James Appleby / AP
June 20, 2013
Virginia forestry officials are reporting widespread damage to oaks and other trees from this year's arrival of the 17-year cicadas.
Tree damage is the result of cicada females laying eggs in the thin-barked outer branches of trees and shrubs. The females slice into the branch, then deposit up to 20 eggs.
Forest health specialist Chris Asaro said a single female can create about 30 nests, laying as many as 600 eggs.
“When you consider how many millions of female cicadas were laying eggs over the past few weeks, there are literally billions of slices in the trees,” said Asaro. “ All of these cuts along the length of the outer branches can cause enough structural damage to kill the terminal, which turns brown, a phenomenon known as ‘flagging’ or ‘twig dieback’.”

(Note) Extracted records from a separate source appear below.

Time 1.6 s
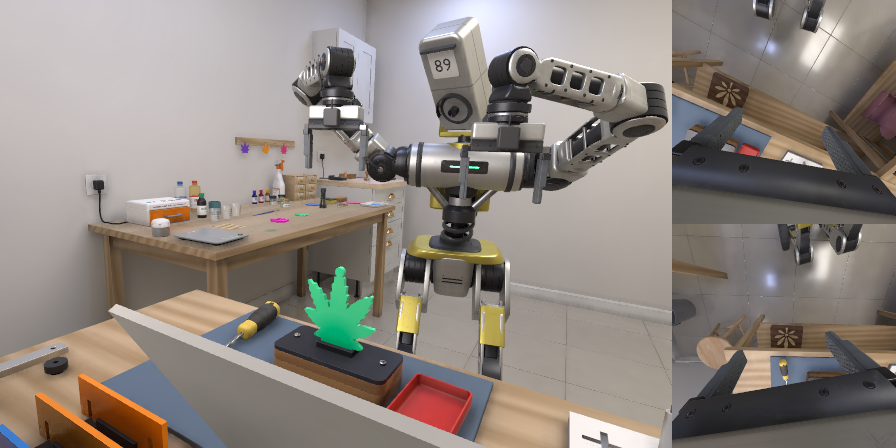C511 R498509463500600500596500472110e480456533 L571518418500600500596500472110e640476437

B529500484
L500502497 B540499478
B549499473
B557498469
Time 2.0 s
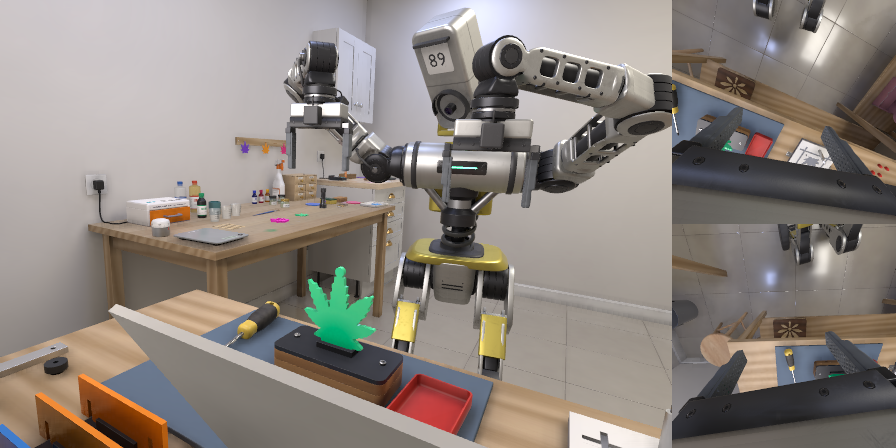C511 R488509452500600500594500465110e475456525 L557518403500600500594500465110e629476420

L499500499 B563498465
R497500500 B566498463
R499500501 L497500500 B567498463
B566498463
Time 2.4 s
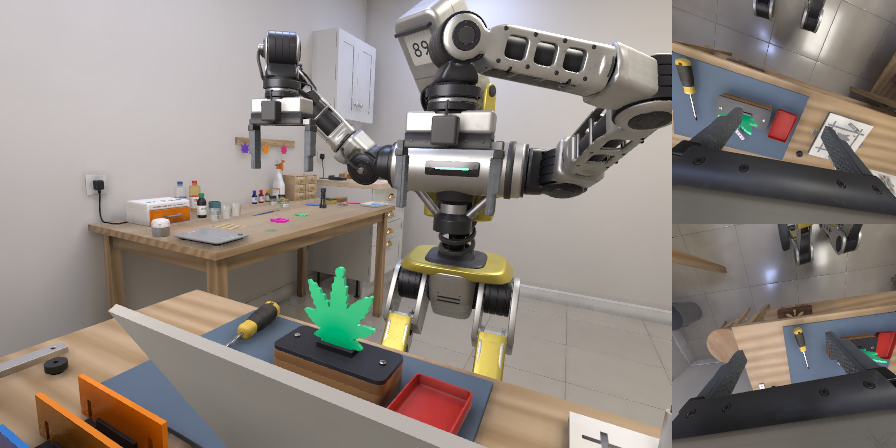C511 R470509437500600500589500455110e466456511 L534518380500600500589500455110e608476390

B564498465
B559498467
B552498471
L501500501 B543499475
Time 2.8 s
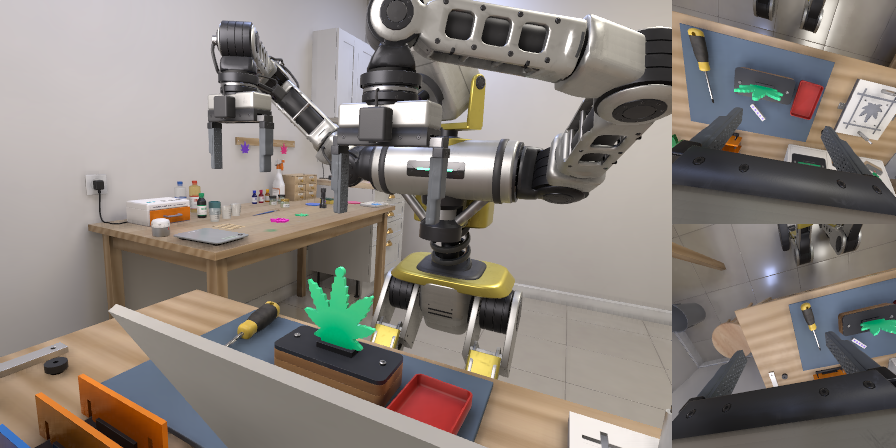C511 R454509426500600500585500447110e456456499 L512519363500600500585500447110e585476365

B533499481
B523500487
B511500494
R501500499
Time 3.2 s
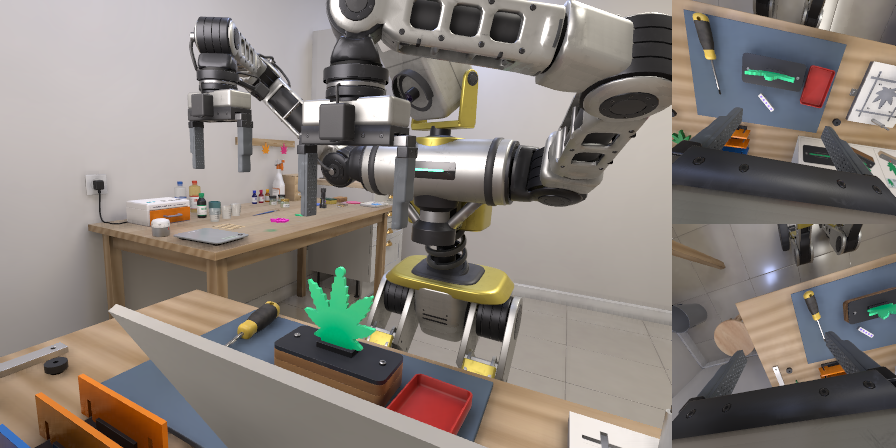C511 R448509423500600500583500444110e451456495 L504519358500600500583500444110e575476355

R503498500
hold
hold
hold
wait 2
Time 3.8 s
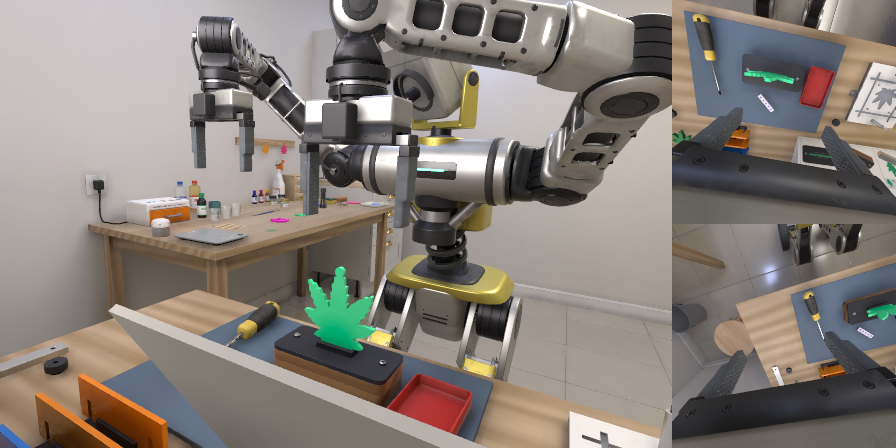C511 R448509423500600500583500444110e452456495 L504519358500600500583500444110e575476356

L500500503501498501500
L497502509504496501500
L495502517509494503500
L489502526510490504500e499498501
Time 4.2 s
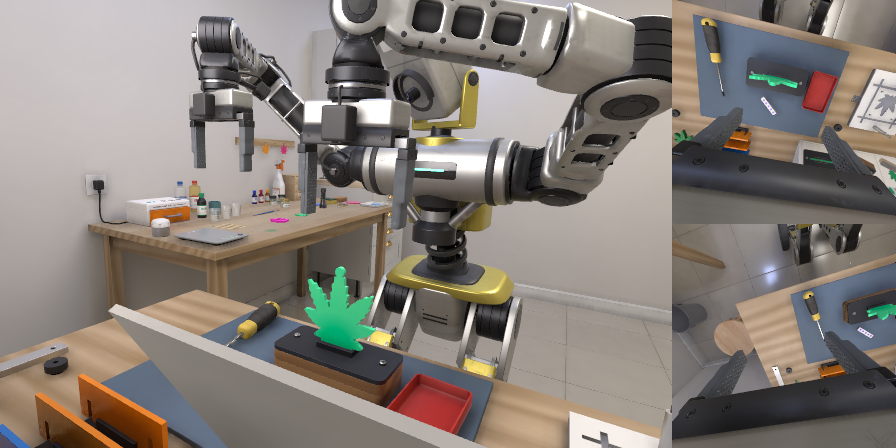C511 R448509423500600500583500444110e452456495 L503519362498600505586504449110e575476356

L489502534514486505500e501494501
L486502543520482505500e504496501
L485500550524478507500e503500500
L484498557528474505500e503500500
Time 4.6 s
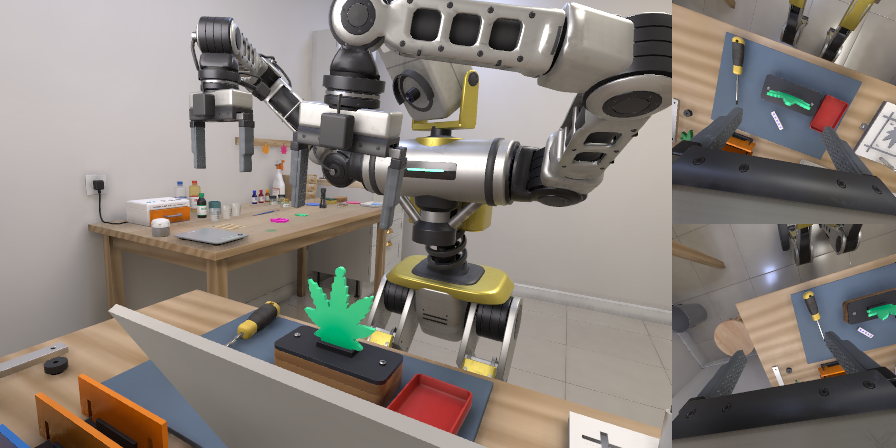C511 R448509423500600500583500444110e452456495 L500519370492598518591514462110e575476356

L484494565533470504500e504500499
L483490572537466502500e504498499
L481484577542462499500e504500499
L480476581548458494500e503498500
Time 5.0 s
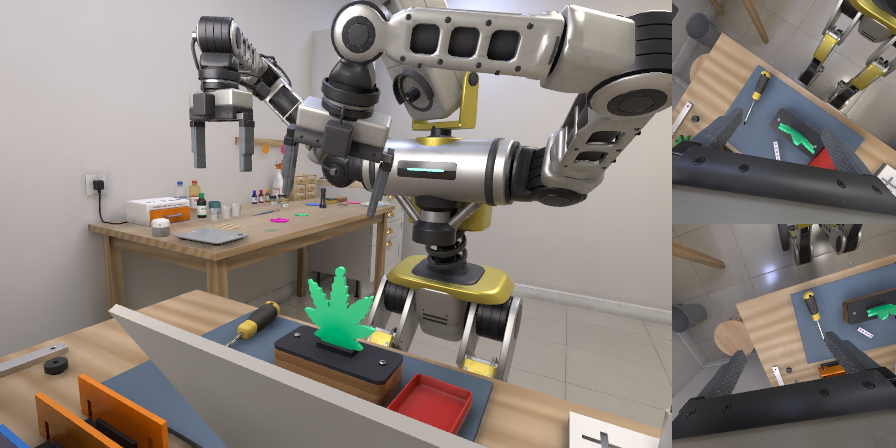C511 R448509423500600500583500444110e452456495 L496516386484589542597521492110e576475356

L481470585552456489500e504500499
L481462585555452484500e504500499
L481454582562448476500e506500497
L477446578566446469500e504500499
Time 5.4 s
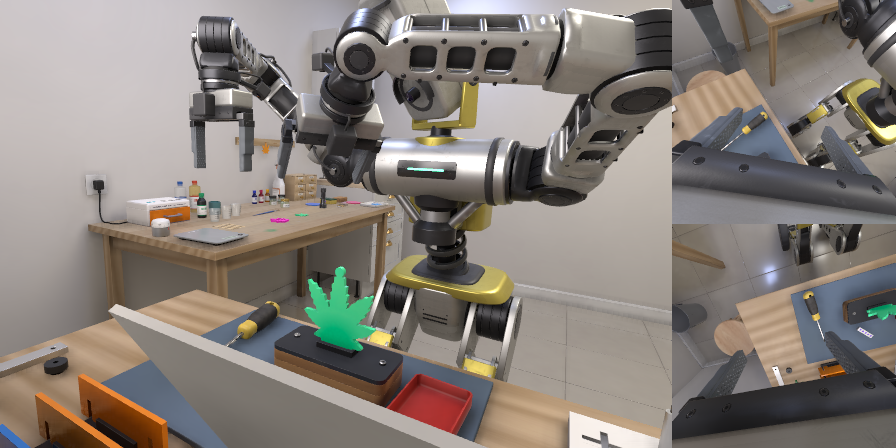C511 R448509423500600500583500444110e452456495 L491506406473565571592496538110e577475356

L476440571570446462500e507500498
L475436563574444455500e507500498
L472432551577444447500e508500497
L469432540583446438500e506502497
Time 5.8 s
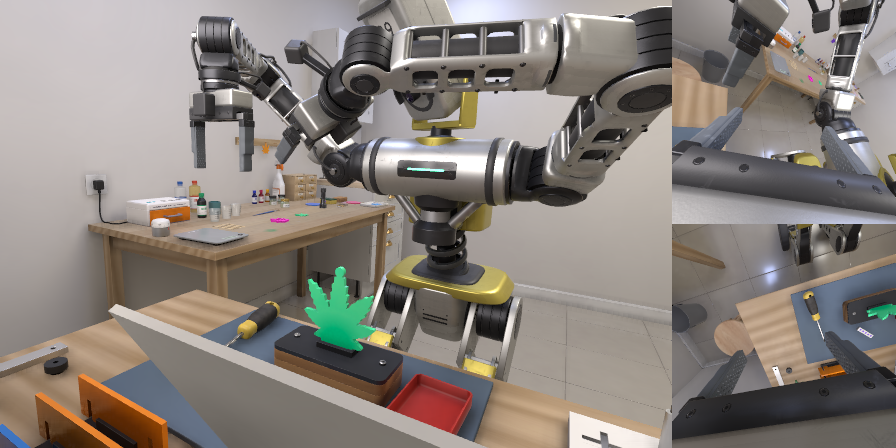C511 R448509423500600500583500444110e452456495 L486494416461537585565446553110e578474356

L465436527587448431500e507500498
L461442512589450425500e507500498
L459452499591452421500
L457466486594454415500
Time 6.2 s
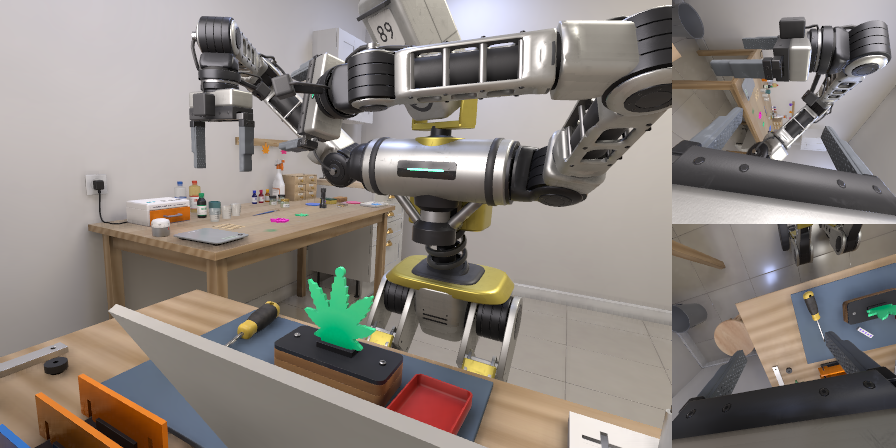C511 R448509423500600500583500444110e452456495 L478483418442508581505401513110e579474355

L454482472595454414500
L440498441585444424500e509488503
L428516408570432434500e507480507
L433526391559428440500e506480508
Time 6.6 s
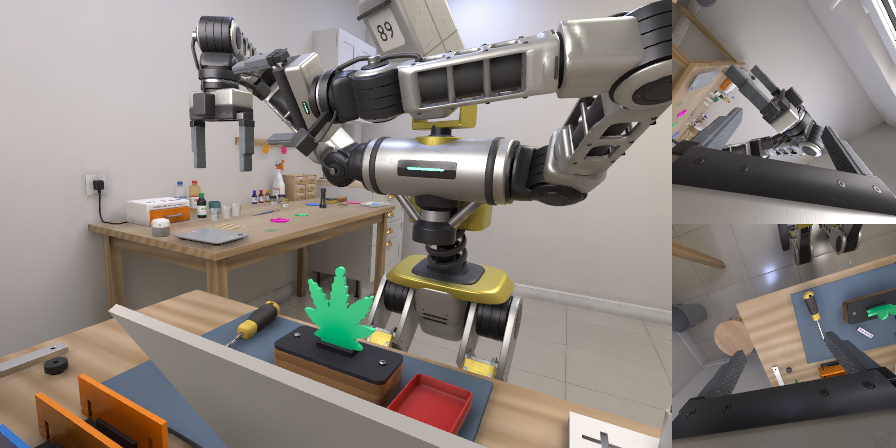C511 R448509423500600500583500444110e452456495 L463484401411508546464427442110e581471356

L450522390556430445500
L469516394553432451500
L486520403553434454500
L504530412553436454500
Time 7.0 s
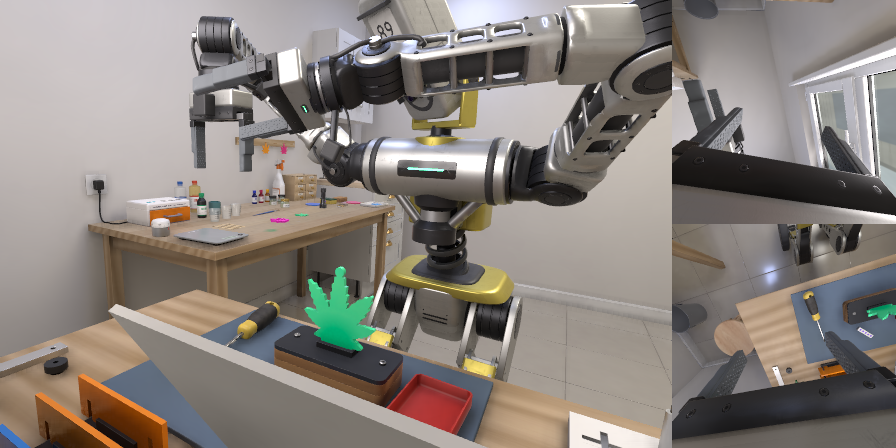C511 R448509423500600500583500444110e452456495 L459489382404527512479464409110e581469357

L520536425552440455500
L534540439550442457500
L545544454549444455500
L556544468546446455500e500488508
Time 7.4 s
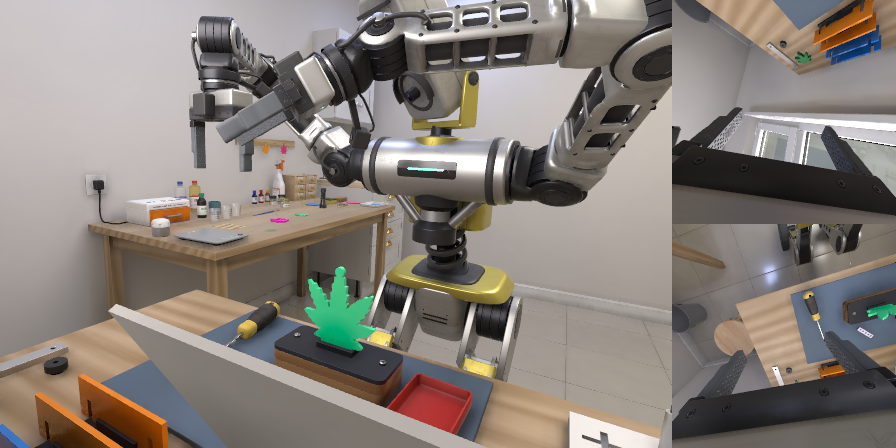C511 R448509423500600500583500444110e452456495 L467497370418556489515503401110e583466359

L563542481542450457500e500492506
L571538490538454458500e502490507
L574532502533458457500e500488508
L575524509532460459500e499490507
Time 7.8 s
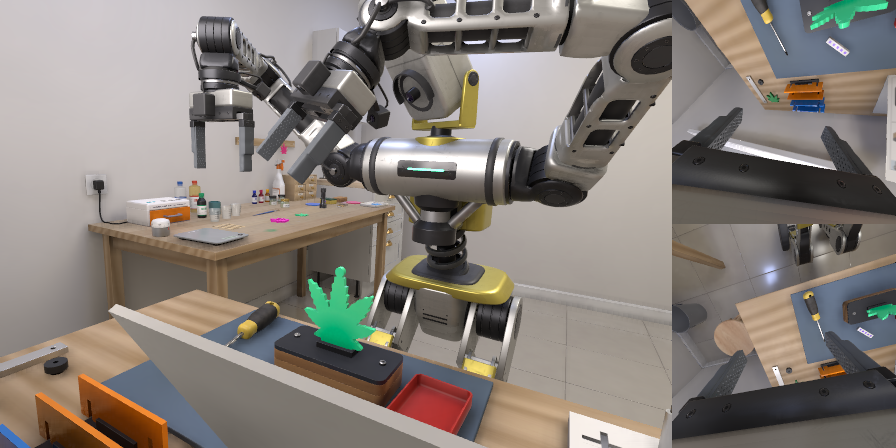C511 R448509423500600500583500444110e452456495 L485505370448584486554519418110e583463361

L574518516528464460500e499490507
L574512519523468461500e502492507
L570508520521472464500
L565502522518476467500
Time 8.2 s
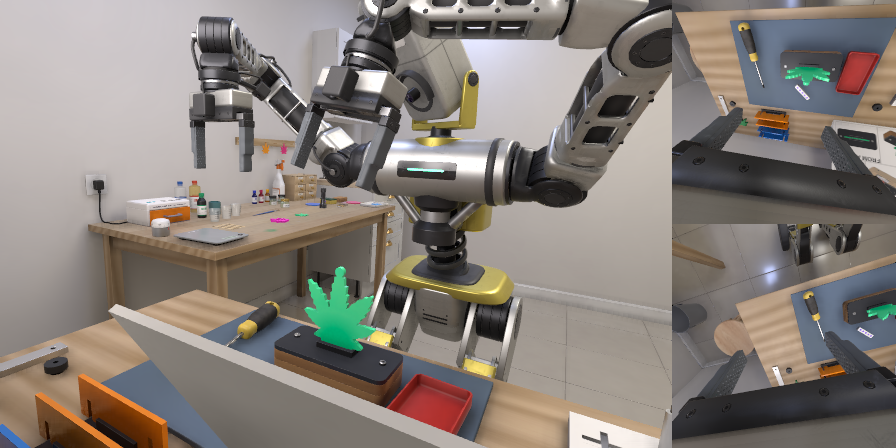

The degree of flagging on any individual tree may vary from a few scattered branches to almost every available twig.
"You are really starting to see a lot of the branch tips on some of the more mature especially oak trees, white oaks, that are turning brown now," says Norm Carlson from Snow's Garden. "You'll see the end of the branch just kind of breaks over and you will see some damage to the stem and that's and indication that the cicadas have done damage to the tree."
The Virginia Department of Forestry says there is no need to worry since most medium to large-sized trees will not suffer any serious long-term damage.